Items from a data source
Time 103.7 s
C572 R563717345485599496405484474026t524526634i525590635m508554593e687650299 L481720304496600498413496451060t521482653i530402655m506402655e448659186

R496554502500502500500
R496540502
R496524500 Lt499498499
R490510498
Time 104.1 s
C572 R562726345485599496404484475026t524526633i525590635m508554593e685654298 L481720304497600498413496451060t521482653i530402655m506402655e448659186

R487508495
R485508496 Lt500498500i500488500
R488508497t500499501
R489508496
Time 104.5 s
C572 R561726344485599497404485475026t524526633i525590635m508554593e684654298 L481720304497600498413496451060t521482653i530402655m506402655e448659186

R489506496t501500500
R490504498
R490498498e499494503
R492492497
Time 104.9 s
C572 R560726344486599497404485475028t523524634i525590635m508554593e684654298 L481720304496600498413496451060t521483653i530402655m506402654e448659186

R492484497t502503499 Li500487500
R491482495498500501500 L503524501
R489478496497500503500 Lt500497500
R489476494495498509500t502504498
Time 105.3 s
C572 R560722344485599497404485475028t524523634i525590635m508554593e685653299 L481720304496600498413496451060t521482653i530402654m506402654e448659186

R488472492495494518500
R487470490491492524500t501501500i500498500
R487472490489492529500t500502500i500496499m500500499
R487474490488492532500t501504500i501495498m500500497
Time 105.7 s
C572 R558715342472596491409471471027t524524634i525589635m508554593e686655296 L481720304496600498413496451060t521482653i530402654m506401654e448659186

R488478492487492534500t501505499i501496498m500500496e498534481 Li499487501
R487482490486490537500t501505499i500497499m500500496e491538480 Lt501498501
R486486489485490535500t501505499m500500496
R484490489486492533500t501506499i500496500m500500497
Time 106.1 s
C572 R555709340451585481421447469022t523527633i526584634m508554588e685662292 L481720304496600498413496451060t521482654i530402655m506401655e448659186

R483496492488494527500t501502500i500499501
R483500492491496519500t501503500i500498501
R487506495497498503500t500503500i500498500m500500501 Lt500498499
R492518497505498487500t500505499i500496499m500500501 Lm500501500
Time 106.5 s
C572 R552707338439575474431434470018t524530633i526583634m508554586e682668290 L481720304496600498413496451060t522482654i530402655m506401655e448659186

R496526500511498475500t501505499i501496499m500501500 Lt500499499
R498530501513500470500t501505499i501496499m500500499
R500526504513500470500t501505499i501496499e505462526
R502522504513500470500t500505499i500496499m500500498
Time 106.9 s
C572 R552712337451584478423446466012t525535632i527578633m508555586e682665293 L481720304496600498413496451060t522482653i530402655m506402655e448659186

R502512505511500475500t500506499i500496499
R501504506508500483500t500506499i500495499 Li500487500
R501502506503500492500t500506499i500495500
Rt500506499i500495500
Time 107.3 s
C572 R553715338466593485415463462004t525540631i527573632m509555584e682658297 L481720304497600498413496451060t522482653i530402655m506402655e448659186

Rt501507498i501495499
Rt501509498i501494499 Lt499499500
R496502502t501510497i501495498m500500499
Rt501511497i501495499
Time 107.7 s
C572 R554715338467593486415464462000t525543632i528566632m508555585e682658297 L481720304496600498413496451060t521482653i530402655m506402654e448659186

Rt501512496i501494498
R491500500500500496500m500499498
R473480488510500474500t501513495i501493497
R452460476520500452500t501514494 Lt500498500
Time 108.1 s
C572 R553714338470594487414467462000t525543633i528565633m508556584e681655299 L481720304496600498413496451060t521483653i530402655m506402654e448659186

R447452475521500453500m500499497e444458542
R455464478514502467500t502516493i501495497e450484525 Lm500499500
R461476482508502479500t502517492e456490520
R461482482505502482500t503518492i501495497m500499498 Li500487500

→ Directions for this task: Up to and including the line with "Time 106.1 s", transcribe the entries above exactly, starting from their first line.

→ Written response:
Time 103.7 s
C572 R563717345485599496405484474026t524526634i525590635m508554593e687650299 L481720304496600498413496451060t521482653i530402655m506402655e448659186

R496554502500502500500
R496540502
R496524500 Lt499498499
R490510498
Time 104.1 s
C572 R562726345485599496404484475026t524526633i525590635m508554593e685654298 L481720304497600498413496451060t521482653i530402655m506402655e448659186

R487508495
R485508496 Lt500498500i500488500
R488508497t500499501
R489508496
Time 104.5 s
C572 R561726344485599497404485475026t524526633i525590635m508554593e684654298 L481720304497600498413496451060t521482653i530402655m506402655e448659186

R489506496t501500500
R490504498
R490498498e499494503
R492492497
Time 104.9 s
C572 R560726344486599497404485475028t523524634i525590635m508554593e684654298 L481720304496600498413496451060t521483653i530402655m506402654e448659186

R492484497t502503499 Li500487500
R491482495498500501500 L503524501
R489478496497500503500 Lt500497500
R489476494495498509500t502504498
Time 105.3 s
C572 R560722344485599497404485475028t524523634i525590635m508554593e685653299 L481720304496600498413496451060t521482653i530402654m506402654e448659186

R488472492495494518500
R487470490491492524500t501501500i500498500
R487472490489492529500t500502500i500496499m500500499
R487474490488492532500t501504500i501495498m500500497
Time 105.7 s
C572 R558715342472596491409471471027t524524634i525589635m508554593e686655296 L481720304496600498413496451060t521482653i530402654m506401654e448659186

R488478492487492534500t501505499i501496498m500500496e498534481 Li499487501
R487482490486490537500t501505499i500497499m500500496e491538480 Lt501498501
R486486489485490535500t501505499m500500496
R484490489486492533500t501506499i500496500m500500497
Time 106.1 s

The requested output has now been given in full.